2022-05-16T03:24:49.382Z : Connection check out started for server
2022-05-16T03:24:49.382Z : Connection connectionId{localValue:3902} checked out
2022-05-16T03:24:49.382Z : Sending command '{"find":.......' on connection [connectionId{localValue:3902}]
2022-05-16T03:24:49.384Z : Execution of command with request id <id> completed successfully in 1.75 ms on connection [connectionId{localValue:3902}]
2022-05-16T03:24:54.392Z : Received batch of 1 documents with cursorId 0 from server
2022-05-16T03:24:54.392Z : Checked in connection [connectionId{localValue:3902}] to server
Command execution itself was done in 1.75ms which has the single document … so what’s happening after command execution and before connection checkin which is taking 5s and sometimes 10s. … There is no GetMore command executed… first batch itself has the result.
this is sharded cluster… And we are connecting to mongos (3 instances)
it happens on a daily basis but randomly, no pattern at all.
we get this issue on any command execution e.g find, delete, create etc.
e.g This is what we are using for find by id ... and sometimes we see issue in this sometimes in other commands
BsonDocument filter = new BsonDocument()
.append("field1", new BsonString("value1))
.append("field2", new BsonString("value2));
FindIterable<CustomPojo> findIterable = myCollection.find(filter);
return findIterable.first();
i was looking at CPU usage, heap usage and direct buffers usage. everything looks normal…no spikes…no high utilization.

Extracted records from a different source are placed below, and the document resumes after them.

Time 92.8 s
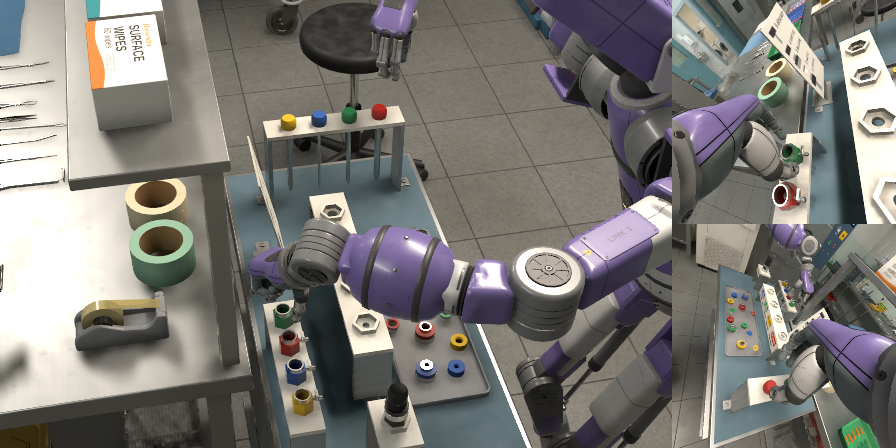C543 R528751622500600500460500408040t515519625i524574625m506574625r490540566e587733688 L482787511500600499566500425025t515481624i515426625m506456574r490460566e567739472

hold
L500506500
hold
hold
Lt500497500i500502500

GC pauses were also normal.
I was looking at the flow of find command execution, it looks like after the command execution event … driver releases the response buffers to the PowerOfTwoBufferPool … and there it acquires lock/permits … is it possible that release buffer is causing these intermittent pauses ?
@Pradeepp_Sahnii can you give me a sense of your Java driver upgrade history? Was this application running on previous driver releases, and if so, after what upgrade did you first start seeing this issue? I’m trying to narrow down whether this is a regression introduced by a recent (or not so recent) release of the driver.
I don’t currently have a hypothesis for a driver issue that could explain what you’re observing. The 3.11 driver is widely used, and no one else has ever reported this sort of behavior. Given that, it seems likely that the issue is somewhat unique to your particular application and deployment.
Please let us know though if you uncover any additional evidence that would point towards a driver issue.